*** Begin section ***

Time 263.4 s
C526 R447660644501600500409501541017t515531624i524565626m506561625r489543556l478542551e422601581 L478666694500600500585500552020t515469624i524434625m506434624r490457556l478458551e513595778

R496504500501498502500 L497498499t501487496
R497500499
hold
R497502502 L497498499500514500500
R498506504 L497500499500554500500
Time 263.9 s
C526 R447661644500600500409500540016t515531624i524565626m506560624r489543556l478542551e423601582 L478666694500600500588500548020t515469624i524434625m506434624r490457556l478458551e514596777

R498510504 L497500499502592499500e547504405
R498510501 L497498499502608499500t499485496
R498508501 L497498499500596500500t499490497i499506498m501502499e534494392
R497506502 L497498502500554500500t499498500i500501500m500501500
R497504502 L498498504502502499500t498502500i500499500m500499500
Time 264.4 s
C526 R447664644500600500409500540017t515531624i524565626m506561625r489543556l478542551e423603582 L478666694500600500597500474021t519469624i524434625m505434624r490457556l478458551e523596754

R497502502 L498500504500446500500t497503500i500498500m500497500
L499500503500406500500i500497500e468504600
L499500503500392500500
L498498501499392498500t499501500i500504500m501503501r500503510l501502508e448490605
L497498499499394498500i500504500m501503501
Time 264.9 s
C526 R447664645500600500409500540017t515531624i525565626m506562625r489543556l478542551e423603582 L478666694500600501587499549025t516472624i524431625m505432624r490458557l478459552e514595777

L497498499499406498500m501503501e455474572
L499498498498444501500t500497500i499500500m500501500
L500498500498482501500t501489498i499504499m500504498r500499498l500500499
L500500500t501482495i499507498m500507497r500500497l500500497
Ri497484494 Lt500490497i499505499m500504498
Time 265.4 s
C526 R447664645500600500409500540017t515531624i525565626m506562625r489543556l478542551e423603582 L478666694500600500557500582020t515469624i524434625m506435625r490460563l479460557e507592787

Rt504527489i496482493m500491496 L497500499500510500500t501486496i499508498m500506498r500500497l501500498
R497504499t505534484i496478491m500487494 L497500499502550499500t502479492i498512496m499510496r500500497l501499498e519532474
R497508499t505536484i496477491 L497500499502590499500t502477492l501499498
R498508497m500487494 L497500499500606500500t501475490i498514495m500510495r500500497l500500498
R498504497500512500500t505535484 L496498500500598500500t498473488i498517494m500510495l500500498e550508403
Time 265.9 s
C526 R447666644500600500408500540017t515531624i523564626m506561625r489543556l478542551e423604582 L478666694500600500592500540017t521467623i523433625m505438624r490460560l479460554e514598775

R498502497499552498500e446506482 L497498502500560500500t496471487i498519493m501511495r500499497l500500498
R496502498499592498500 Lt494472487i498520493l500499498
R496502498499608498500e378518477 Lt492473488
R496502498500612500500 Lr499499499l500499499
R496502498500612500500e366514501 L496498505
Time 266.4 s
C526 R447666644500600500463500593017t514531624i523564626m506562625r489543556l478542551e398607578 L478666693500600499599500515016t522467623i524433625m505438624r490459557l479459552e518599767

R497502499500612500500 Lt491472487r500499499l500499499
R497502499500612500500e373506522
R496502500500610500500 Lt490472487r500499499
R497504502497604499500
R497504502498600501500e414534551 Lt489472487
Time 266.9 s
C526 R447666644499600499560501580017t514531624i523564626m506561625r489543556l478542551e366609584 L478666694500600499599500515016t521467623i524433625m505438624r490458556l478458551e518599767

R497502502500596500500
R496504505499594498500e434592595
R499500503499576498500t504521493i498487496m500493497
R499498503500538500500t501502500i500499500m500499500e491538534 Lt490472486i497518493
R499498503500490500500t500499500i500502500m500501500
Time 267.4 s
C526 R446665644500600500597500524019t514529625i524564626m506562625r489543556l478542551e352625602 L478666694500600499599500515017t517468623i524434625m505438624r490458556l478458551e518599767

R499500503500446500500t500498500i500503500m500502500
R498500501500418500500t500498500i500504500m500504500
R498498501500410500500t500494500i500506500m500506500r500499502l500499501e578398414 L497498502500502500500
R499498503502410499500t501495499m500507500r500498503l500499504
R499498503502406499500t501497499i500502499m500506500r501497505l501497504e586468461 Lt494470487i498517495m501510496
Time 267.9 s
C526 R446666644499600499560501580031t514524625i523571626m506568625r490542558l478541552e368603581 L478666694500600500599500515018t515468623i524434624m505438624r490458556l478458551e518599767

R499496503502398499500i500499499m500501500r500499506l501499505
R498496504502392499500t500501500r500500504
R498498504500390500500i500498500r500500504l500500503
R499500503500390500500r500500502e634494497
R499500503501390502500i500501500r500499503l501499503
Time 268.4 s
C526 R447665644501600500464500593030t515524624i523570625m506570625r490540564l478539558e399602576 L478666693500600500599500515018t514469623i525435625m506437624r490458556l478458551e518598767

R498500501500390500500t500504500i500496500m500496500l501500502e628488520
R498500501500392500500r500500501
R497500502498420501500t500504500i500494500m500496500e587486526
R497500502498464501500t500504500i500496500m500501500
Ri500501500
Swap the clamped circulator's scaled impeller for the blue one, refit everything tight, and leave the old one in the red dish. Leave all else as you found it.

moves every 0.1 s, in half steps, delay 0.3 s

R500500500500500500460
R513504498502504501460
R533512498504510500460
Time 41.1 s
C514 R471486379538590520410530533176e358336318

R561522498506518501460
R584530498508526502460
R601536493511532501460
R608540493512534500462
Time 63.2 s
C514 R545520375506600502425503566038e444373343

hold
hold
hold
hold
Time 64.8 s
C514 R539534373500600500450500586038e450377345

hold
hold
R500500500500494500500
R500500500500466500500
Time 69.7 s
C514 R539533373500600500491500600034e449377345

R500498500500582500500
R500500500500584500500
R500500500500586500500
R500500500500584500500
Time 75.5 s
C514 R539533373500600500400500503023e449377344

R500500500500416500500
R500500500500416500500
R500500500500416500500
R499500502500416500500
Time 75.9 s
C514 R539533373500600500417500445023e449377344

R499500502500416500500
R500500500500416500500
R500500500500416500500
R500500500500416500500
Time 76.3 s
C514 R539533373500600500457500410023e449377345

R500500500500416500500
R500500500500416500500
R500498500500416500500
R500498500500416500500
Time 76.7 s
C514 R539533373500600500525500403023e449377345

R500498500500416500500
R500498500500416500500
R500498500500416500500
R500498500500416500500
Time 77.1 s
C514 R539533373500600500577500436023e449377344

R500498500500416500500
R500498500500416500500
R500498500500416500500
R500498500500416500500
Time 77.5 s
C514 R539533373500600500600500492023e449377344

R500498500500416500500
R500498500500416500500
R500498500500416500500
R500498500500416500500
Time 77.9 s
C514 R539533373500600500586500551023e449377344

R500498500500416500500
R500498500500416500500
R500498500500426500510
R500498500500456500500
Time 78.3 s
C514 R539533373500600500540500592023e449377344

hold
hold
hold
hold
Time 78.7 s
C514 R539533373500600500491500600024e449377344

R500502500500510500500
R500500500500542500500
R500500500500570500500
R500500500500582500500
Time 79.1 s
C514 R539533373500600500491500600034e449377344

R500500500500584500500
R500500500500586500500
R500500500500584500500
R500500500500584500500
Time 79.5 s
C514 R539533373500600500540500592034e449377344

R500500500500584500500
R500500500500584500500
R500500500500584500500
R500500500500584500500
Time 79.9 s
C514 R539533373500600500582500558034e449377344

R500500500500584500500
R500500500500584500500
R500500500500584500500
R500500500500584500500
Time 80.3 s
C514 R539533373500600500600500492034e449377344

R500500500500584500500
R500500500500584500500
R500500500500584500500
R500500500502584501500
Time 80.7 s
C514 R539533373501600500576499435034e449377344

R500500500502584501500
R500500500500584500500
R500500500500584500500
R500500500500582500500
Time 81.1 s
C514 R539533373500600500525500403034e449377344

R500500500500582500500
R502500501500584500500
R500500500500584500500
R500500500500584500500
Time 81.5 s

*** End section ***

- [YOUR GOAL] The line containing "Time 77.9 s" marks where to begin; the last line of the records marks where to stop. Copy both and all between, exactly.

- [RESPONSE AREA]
Time 77.9 s
C514 R539533373500600500586500551023e449377344

R500498500500416500500
R500498500500416500500
R500498500500426500510
R500498500500456500500
Time 78.3 s
C514 R539533373500600500540500592023e449377344

hold
hold
hold
hold
Time 78.7 s
C514 R539533373500600500491500600024e449377344

R500502500500510500500
R500500500500542500500
R500500500500570500500
R500500500500582500500
Time 79.1 s
C514 R539533373500600500491500600034e449377344

R500500500500584500500
R500500500500586500500
R500500500500584500500
R500500500500584500500
Time 79.5 s
C514 R539533373500600500540500592034e449377344

R500500500500584500500
R500500500500584500500
R500500500500584500500
R500500500500584500500
Time 79.9 s
C514 R539533373500600500582500558034e449377344

R500500500500584500500
R500500500500584500500
R500500500500584500500
R500500500500584500500
Time 80.3 s
C514 R539533373500600500600500492034e449377344

R500500500500584500500
R500500500500584500500
R500500500500584500500
R500500500502584501500
Time 80.7 s
C514 R539533373501600500576499435034e449377344

R500500500502584501500
R500500500500584500500
R500500500500584500500
R500500500500582500500
Time 81.1 s
C514 R539533373500600500525500403034e449377344

R500500500500582500500
R502500501500584500500
R500500500500584500500
R500500500500584500500
Time 81.5 s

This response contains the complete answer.